Sunday, September 07, 2008

flickr: Download photos from a group pool in bulk

It is sometimes useful to download all photos from a group pool in one fell swoop. Rather than clicking through all the photos by hand in a web browser, we can use the Flickr API to grab the photos quickly. Using the flickrapi python package, this looks something like the following:

# 
#  flickr_groupdump.py
#  Download photos from the Flickr group pool in bulk
#  
#  Created by Jakob van Santen on 2008-09-07.
# 
import flickrapi, os, re, urllib

# api key and secret
api_key = 'your api key'
api_secret = 'your api key secret'
flickr_username = 'your flickr (yahoo) username'

# the url of the group pool to be dumped
group_url = 'http://www.flickr.com/groups/876344@N22/pool/'

# initialize and get authentication token
flickr = flickrapi.FlickrAPI(api_key,api_secret,username=flickr_username)
(token,frob) = (token, frob) = flickr.get_token_part_one(perms='read')
if not token: raw_input("Press ENTER after you authorized this program")
flickr.get_token_part_two((token, frob))

# look up the group
group = flickr.urls_lookupGroup(url=group_url)
group_id = group.group[0]['id']
group_name = group.group[0].groupname[0].text

# get all the photos in the pool
page = 1
pages = page+1
group_list = []
while page <= pages:
    photos = flickr.groups_pools_getPhotos(group_id=group_id,extras='date_taken,original_format',page=page)
    page = int(photos.photos[0]['page'])
    pages = int(photos.photos[0]['pages'])
    print 'Got page', page, 'of', pages
    page += 1
    photolist = photos.photos[0].photo
    group_list += [p.attrib for p in photolist]
    
# classify the photo list by user
owners = {}
for photo in group_list:
    o = photo['ownername']
    if owners.has_key(o):
        owners[o].append(photo)
    else:
        owners[o] = []

# for each user who uploaded photos to the pool:
for owner_name in owners.keys():
    owners[owner_name].sort(lambda x,y: cmp(x['datetaken'],y['datetaken']))
    target = owners[owner_name]
    try:
        os.makedirs(group_name + '/' + owner_name)
    except:
        None
    # dump every photo in the pool to a file
    for index,photo in enumerate(target):
        existing_fname = filter(lambda fn: re.match("^%s .*" % photo['id'],fn),os.listdir(group_name + '/' + owner_name))
        if existing_fname == []: #photo doesn't yet exist, so download it
            sizes = flickr.photos_getSizes(photo_id=photo['id'])
            biggest = sizes.sizes[0].size[-1].attrib
            url = biggest['source']
            format = re.match(".*\.(\w{3})$",url).group(1)
            fname = group_name + '/' + owner_name + '/' + '%s %s (%s).%s' % (photo['id'],photo['title'],owner_name,format)
            def reporter(block_count,block_size,total_size):
                if block_count == 0:
                    reporter.datasize = total_size
            urllib.urlretrieve(url,fname,reporter)
            print os.path.basename(fname), 'downloaded', '%.3f MB' % (reporter.datasize/2.0**20)
        else: # rename the file for giggles
            new_fname = re.sub("^(%s) .* (\(%s\))(\.\w+)$" % (photo['id'],owner_name),r'\1 %s \2\3' % photo['title'],existing_fname[0])
            os.rename(group_name + '/' + owner_name + '/' + existing_fname[0], group_name + '/' + owner_name + '/' + new_fname)
            print os.path.basename(new_fname), 'exists'

You’ll need to get your own API key from flickr and insert it at the top of the script. Next, paste in the URL of the group photo pool. On the first run, you’ll have to authorize the key to access your flickr account if you haven’t already done so.

The script looks up the group based on its URL and builds a list of all photos in the pool. Then, it classifies the photos by owner. For each photo, the script fetches the largest available size and downloads it. Photos from each user are put in a different subfolder.
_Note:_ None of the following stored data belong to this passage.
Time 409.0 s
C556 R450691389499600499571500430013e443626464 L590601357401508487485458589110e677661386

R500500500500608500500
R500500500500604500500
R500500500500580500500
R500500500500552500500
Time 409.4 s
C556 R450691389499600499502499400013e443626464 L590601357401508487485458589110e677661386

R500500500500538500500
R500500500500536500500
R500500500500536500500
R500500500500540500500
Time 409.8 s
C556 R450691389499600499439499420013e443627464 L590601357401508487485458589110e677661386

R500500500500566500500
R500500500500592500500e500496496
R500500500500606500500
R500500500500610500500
The file name for each photo includes the photo ID from flickr, so if the photo already exists, it is skipped. If you run the script multiple times, it will only fetch the newly-added photos from the group pool.

The photo-gathering section can easily be modified to download photos from a particular user or set instead of a group.

Thursday, September 04, 2008

Altitude profiles with Google Earth

After a mildly strenuous, 8-day trek from Bavaria to Italy, it is desirably to take stock of one’s accomplishments by creating an altitude profile of the trip. If does not possess a GPS track of the trip, the coordinates can be extracted using one’s excellent knowledge of the terrain and the sometimes frighteningly detailed imagery in Google Earth. Most of the time, one can actually see the footpath and trace it out without a lot of guesswork. This is less true when tracing a path over boulder fields and glaciers, but these tend to be in the minority, I hope.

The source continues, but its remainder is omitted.